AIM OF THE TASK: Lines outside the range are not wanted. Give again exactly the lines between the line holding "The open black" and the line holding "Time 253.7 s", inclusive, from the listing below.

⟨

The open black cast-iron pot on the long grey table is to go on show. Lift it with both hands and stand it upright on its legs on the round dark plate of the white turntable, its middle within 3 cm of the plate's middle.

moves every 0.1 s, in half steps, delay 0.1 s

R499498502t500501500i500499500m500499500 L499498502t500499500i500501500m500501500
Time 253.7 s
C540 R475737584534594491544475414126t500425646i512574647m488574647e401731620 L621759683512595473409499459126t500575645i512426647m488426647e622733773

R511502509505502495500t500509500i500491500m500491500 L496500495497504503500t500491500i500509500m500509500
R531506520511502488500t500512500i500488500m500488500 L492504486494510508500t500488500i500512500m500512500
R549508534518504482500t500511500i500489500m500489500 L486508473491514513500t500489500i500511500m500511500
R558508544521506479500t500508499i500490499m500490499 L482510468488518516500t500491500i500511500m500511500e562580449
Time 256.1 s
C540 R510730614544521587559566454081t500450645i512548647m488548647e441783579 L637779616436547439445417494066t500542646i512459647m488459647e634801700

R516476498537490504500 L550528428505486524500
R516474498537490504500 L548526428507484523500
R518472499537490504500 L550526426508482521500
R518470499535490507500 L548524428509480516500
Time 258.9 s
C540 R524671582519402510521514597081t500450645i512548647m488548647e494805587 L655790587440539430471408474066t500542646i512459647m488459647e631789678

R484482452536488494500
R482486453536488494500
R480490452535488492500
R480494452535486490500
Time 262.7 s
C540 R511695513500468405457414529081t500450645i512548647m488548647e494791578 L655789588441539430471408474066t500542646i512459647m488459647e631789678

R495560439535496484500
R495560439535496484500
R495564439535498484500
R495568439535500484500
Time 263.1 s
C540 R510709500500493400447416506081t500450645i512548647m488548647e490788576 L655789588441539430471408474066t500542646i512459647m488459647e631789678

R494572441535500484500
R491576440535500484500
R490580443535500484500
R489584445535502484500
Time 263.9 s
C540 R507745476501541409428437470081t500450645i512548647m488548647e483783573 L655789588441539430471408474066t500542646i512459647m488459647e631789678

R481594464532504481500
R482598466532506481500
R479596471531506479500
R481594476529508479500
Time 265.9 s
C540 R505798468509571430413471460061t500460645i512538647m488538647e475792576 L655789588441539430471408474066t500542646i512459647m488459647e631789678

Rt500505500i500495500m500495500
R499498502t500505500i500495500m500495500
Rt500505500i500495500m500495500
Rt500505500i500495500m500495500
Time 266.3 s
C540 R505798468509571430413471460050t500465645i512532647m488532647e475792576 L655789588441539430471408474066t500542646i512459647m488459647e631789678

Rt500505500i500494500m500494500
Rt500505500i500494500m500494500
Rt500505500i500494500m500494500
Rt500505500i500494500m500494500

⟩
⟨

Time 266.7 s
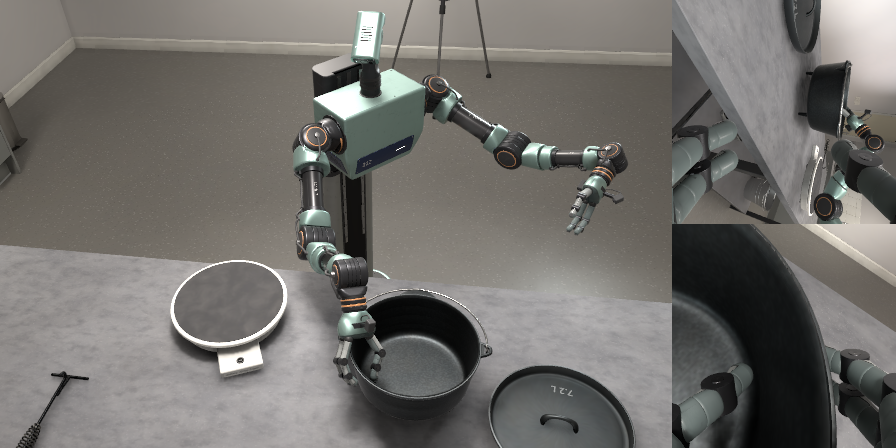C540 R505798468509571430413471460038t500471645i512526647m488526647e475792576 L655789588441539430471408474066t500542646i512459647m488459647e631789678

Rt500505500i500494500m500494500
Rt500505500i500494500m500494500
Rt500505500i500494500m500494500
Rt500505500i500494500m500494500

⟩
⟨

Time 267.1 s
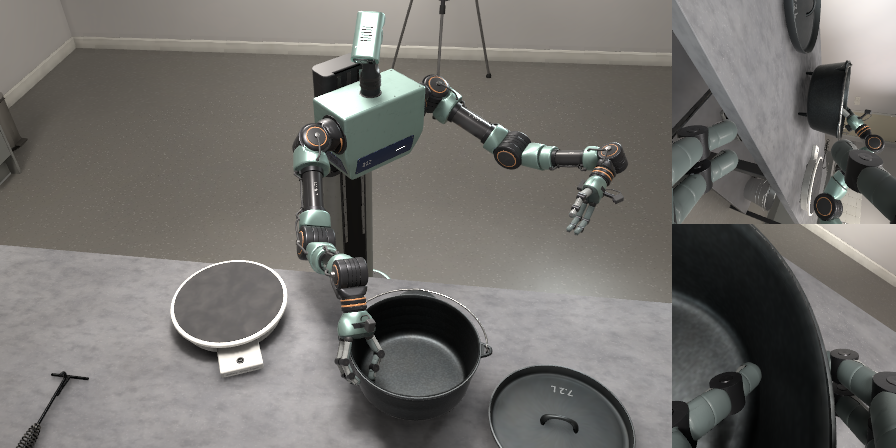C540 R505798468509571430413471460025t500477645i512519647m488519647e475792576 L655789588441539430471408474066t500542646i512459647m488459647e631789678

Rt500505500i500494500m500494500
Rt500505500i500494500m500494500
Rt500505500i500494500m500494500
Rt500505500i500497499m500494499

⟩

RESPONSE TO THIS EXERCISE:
The open black cast-iron pot on the long grey table is to go on show. Lift it with both hands and stand it upright on its legs on the round dark plate of the white turntable, its middle within 3 cm of the plate's middle.

moves every 0.1 s, in half steps, delay 0.1 s

R499498502t500501500i500499500m500499500 L499498502t500499500i500501500m500501500
Time 253.7 s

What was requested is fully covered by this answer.